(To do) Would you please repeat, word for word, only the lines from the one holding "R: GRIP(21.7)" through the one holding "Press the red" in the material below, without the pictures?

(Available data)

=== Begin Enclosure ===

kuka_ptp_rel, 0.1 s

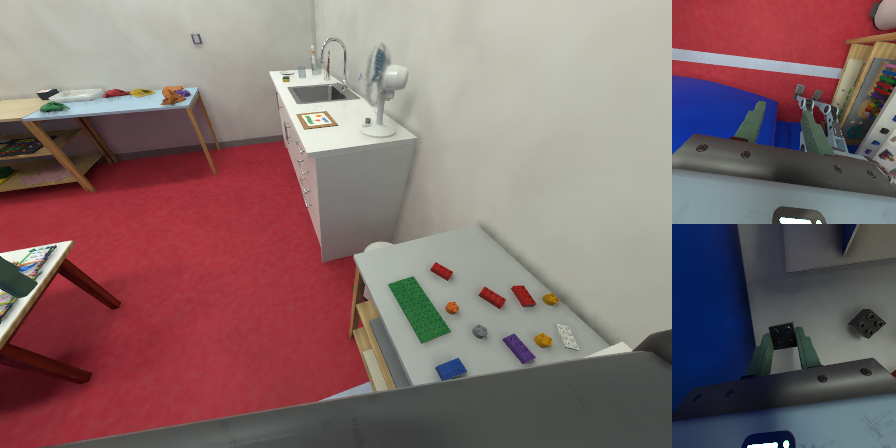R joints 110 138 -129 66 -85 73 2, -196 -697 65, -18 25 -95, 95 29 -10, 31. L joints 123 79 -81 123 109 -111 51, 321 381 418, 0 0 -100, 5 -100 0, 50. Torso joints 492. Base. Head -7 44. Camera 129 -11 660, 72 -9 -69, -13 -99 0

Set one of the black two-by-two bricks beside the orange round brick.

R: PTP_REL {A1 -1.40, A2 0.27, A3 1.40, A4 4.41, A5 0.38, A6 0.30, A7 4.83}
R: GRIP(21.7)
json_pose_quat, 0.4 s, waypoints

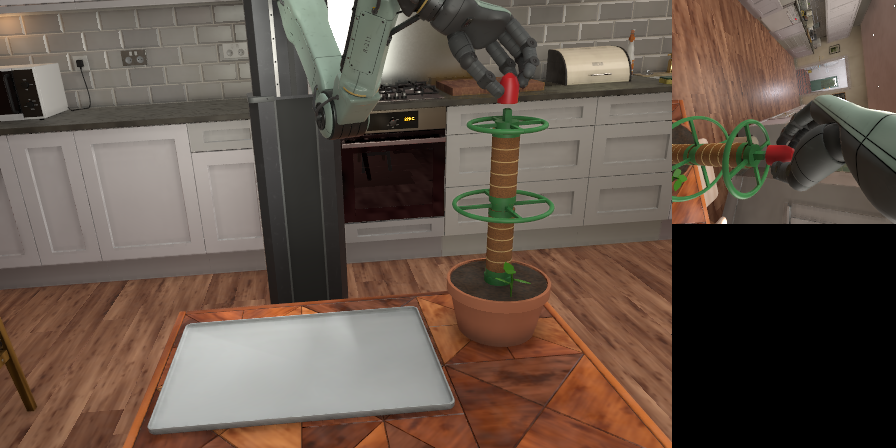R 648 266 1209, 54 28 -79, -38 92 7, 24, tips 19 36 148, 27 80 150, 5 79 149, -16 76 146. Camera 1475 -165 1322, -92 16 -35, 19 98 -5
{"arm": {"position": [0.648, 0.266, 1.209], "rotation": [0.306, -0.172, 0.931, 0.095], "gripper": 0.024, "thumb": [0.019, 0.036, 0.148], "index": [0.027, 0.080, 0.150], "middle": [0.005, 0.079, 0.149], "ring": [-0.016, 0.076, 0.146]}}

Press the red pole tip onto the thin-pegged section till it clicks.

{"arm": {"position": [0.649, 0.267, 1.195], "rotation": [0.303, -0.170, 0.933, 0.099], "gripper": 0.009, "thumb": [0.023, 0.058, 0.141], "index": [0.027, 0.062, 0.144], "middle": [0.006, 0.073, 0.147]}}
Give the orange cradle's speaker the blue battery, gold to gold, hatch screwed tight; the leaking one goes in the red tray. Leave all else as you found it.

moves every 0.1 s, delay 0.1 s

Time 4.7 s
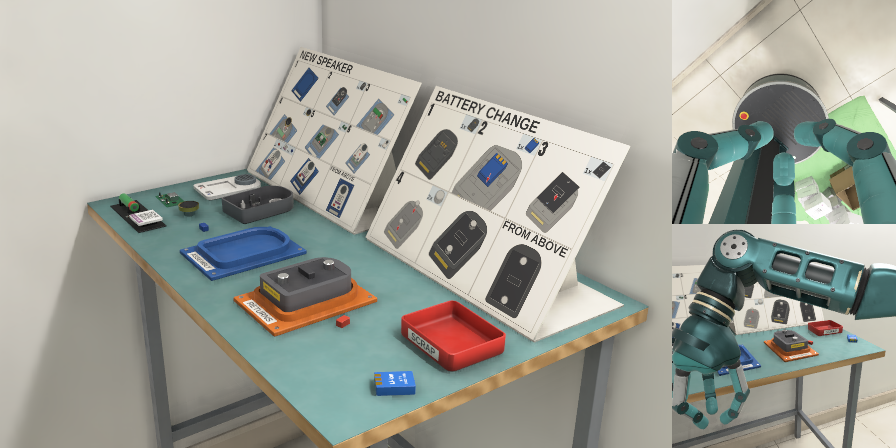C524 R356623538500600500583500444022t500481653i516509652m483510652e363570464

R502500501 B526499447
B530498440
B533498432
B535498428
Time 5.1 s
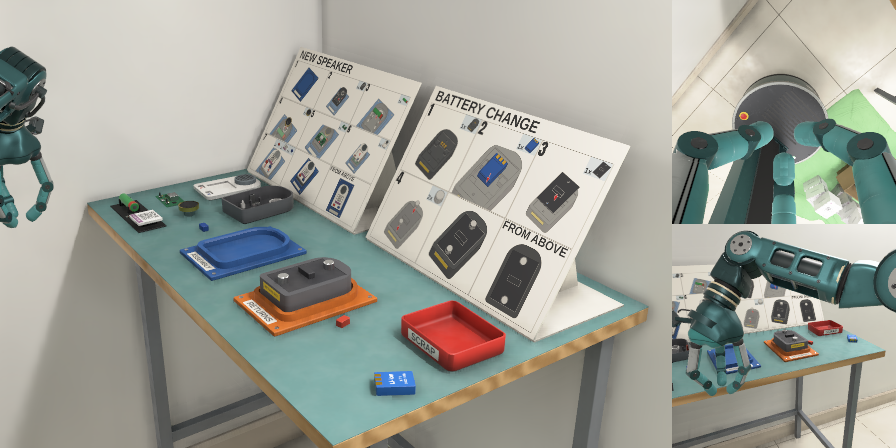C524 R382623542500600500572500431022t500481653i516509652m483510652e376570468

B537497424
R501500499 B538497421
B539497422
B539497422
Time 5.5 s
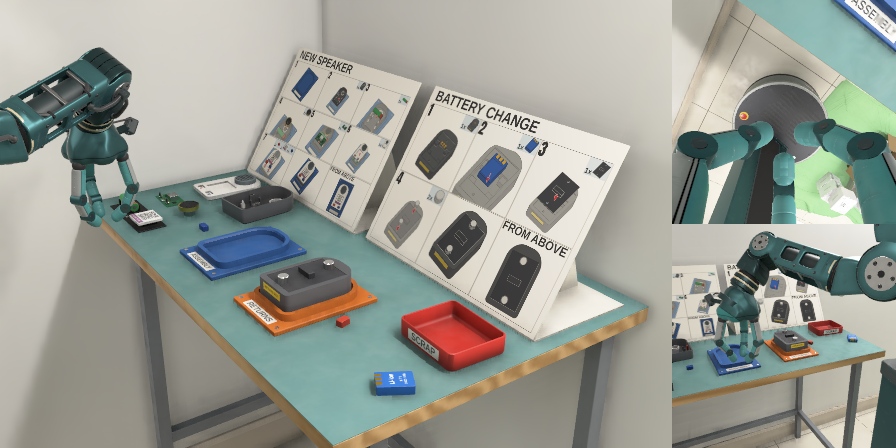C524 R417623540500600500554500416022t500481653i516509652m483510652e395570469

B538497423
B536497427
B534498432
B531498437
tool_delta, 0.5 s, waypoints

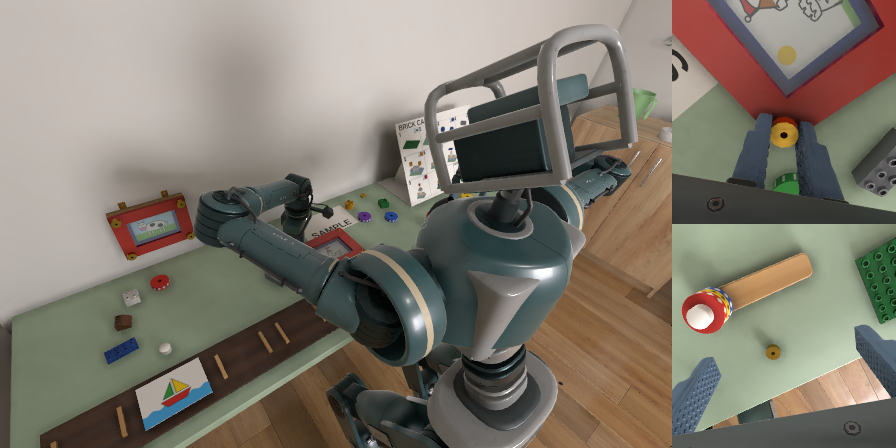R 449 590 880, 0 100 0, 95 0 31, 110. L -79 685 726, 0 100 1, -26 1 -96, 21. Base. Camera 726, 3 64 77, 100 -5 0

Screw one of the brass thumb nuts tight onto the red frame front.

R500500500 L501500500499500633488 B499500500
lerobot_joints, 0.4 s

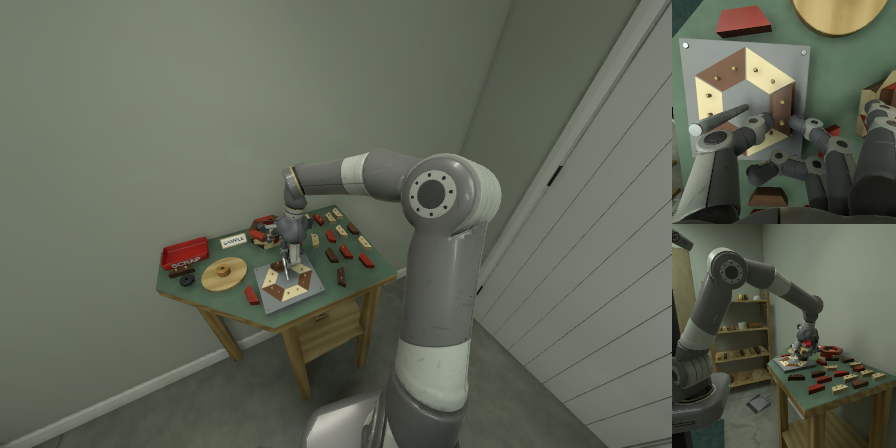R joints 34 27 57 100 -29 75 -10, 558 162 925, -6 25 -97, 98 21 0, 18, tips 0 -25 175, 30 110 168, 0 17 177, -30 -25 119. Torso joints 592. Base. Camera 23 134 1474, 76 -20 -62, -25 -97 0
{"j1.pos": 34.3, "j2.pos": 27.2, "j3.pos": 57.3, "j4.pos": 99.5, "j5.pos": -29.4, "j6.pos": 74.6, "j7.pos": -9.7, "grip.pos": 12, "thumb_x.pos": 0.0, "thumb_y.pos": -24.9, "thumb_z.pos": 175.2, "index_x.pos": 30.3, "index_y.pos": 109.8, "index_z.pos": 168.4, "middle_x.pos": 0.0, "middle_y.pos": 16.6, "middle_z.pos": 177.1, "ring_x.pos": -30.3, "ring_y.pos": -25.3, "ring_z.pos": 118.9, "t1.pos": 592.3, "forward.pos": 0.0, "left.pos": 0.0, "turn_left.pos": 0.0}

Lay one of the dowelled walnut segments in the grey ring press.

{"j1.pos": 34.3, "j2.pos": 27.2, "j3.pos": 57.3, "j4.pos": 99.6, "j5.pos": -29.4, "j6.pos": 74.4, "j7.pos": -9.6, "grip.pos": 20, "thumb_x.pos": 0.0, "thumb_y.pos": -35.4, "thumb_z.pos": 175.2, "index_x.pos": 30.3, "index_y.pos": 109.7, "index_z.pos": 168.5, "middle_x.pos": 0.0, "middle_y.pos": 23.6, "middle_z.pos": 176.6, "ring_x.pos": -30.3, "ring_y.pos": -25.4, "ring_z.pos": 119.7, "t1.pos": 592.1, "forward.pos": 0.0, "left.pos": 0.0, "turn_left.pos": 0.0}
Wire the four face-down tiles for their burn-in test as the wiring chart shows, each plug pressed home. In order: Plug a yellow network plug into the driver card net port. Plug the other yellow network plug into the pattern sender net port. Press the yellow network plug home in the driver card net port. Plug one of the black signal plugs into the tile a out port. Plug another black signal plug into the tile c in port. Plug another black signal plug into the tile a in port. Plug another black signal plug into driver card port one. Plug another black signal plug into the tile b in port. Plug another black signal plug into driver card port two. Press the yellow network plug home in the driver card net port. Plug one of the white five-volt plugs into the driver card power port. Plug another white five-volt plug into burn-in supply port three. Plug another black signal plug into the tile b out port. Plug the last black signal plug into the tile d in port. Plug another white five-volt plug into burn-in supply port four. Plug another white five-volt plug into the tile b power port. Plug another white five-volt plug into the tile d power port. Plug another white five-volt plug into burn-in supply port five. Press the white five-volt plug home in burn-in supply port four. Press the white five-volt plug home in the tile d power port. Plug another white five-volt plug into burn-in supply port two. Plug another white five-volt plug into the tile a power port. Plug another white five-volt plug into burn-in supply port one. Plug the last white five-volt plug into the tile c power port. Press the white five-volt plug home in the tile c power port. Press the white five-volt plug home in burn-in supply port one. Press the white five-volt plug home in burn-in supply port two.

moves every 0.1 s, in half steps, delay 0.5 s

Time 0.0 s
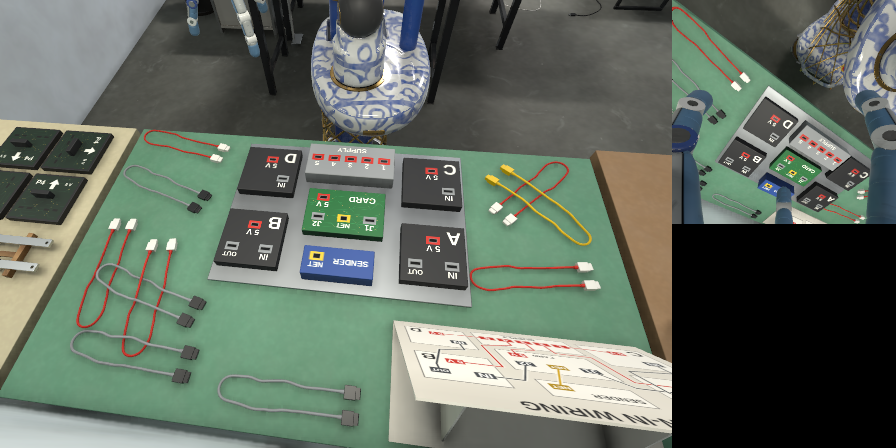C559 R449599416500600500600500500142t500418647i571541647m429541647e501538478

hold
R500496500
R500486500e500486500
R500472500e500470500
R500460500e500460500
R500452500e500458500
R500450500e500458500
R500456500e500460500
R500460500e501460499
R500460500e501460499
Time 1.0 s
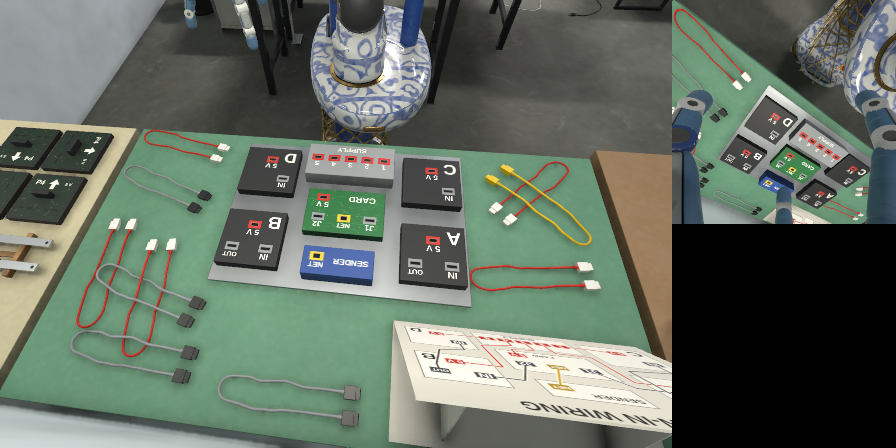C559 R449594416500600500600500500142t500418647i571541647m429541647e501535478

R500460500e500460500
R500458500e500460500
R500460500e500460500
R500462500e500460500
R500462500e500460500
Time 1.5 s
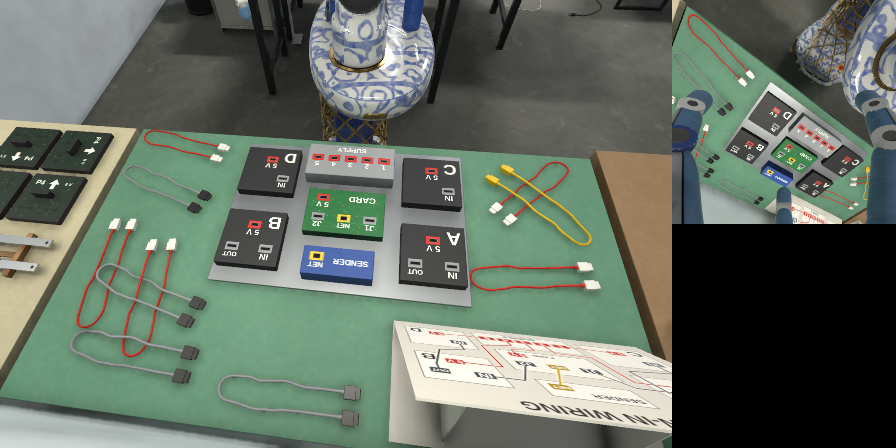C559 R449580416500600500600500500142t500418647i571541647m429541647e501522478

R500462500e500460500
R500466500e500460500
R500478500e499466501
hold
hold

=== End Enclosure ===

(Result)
R: GRIP(21.7)
json_pose_quat, 0.4 s, waypoints

R 648 266 1209, 54 28 -79, -38 92 7, 24, tips 19 36 148, 27 80 150, 5 79 149, -16 76 146. Camera 1475 -165 1322, -92 16 -35, 19 98 -5
{"arm": {"position": [0.648, 0.266, 1.209], "rotation": [0.306, -0.172, 0.931, 0.095], "gripper": 0.024, "thumb": [0.019, 0.036, 0.148], "index": [0.027, 0.080, 0.150], "middle": [0.005, 0.079, 0.149], "ring": [-0.016, 0.076, 0.146]}}

Press the red pole tip onto the thin-pegged section till it clicks.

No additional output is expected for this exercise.